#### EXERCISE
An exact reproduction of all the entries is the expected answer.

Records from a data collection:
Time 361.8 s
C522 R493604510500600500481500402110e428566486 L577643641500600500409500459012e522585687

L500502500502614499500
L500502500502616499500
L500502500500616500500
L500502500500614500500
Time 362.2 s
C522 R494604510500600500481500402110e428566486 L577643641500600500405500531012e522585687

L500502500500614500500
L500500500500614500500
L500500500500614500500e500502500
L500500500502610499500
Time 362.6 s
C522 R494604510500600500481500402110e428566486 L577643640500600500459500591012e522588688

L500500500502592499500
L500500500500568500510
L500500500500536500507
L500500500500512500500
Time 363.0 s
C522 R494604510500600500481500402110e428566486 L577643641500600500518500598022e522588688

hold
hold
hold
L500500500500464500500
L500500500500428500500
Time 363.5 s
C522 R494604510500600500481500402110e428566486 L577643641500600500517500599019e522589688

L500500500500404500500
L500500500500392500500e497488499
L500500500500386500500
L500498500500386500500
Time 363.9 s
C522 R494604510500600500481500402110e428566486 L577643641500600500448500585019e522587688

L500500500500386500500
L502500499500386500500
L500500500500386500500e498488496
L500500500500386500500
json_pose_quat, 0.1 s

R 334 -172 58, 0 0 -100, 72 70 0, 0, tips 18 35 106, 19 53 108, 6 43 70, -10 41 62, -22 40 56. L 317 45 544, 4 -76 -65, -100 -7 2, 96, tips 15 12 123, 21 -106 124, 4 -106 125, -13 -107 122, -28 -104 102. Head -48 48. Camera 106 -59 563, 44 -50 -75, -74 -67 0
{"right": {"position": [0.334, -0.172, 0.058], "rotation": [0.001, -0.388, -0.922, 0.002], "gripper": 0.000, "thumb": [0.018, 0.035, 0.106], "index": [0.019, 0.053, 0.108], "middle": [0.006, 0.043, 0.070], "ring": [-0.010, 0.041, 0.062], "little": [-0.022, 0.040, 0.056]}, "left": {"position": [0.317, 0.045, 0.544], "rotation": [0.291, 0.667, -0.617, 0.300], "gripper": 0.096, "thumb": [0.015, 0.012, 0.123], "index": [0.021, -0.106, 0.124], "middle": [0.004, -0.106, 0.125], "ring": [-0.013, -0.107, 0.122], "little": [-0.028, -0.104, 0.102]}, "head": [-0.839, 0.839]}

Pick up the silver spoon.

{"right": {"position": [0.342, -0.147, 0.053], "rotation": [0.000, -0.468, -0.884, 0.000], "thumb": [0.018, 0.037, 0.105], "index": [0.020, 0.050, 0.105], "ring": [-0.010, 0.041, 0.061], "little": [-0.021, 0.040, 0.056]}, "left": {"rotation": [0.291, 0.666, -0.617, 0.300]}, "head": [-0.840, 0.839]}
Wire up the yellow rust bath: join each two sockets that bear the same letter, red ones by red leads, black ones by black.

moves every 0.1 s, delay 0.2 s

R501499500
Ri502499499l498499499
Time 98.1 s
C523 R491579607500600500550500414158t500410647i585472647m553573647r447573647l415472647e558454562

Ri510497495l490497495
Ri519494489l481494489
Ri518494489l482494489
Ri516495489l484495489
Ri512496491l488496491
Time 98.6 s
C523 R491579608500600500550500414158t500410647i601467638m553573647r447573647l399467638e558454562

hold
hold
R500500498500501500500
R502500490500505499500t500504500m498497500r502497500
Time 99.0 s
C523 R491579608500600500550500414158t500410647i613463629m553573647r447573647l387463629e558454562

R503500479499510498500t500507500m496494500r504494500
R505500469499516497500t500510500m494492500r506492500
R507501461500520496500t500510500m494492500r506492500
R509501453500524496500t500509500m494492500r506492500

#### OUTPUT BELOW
Time 361.8 s
C522 R493604510500600500481500402110e428566486 L577643641500600500409500459012e522585687

L500502500502614499500
L500502500502616499500
L500502500500616500500
L500502500500614500500
Time 362.2 s
C522 R494604510500600500481500402110e428566486 L577643641500600500405500531012e522585687

L500502500500614500500
L500500500500614500500
L500500500500614500500e500502500
L500500500502610499500
Time 362.6 s
C522 R494604510500600500481500402110e428566486 L577643640500600500459500591012e522588688

L500500500502592499500
L500500500500568500510
L500500500500536500507
L500500500500512500500
Time 363.0 s
C522 R494604510500600500481500402110e428566486 L577643641500600500518500598022e522588688

hold
hold
hold
L500500500500464500500
L500500500500428500500
Time 363.5 s
C522 R494604510500600500481500402110e428566486 L577643641500600500517500599019e522589688

L500500500500404500500
L500500500500392500500e497488499
L500500500500386500500
L500498500500386500500
Time 363.9 s
C522 R494604510500600500481500402110e428566486 L577643641500600500448500585019e522587688

L500500500500386500500
L502500499500386500500
L500500500500386500500e498488496
L500500500500386500500
json_pose_quat, 0.1 s

R 334 -172 58, 0 0 -100, 72 70 0, 0, tips 18 35 106, 19 53 108, 6 43 70, -10 41 62, -22 40 56. L 317 45 544, 4 -76 -65, -100 -7 2, 96, tips 15 12 123, 21 -106 124, 4 -106 125, -13 -107 122, -28 -104 102. Head -48 48. Camera 106 -59 563, 44 -50 -75, -74 -67 0
{"right": {"position": [0.334, -0.172, 0.058], "rotation": [0.001, -0.388, -0.922, 0.002], "gripper": 0.000, "thumb": [0.018, 0.035, 0.106], "index": [0.019, 0.053, 0.108], "middle": [0.006, 0.043, 0.070], "ring": [-0.010, 0.041, 0.062], "little": [-0.022, 0.040, 0.056]}, "left": {"position": [0.317, 0.045, 0.544], "rotation": [0.291, 0.667, -0.617, 0.300], "gripper": 0.096, "thumb": [0.015, 0.012, 0.123], "index": [0.021, -0.106, 0.124], "middle": [0.004, -0.106, 0.125], "ring": [-0.013, -0.107, 0.122], "little": [-0.028, -0.104, 0.102]}, "head": [-0.839, 0.839]}

Pick up the silver spoon.

{"right": {"position": [0.342, -0.147, 0.053], "rotation": [0.000, -0.468, -0.884, 0.000], "thumb": [0.018, 0.037, 0.105], "index": [0.020, 0.050, 0.105], "ring": [-0.010, 0.041, 0.061], "little": [-0.021, 0.040, 0.056]}, "left": {"rotation": [0.291, 0.666, -0.617, 0.300]}, "head": [-0.840, 0.839]}
Wire up the yellow rust bath: join each two sockets that bear the same letter, red ones by red leads, black ones by black.

moves every 0.1 s, delay 0.2 s

R501499500
Ri502499499l498499499
Time 98.1 s
C523 R491579607500600500550500414158t500410647i585472647m553573647r447573647l415472647e558454562

Ri510497495l490497495
Ri519494489l481494489
Ri518494489l482494489
Ri516495489l484495489
Ri512496491l488496491
Time 98.6 s
C523 R491579608500600500550500414158t500410647i601467638m553573647r447573647l399467638e558454562

hold
hold
R500500498500501500500
R502500490500505499500t500504500m498497500r502497500
Time 99.0 s
C523 R491579608500600500550500414158t500410647i613463629m553573647r447573647l387463629e558454562

R503500479499510498500t500507500m496494500r504494500
R505500469499516497500t500510500m494492500r506492500
R507501461500520496500t500510500m494492500r506492500
R509501453500524496500t500509500m494492500r506492500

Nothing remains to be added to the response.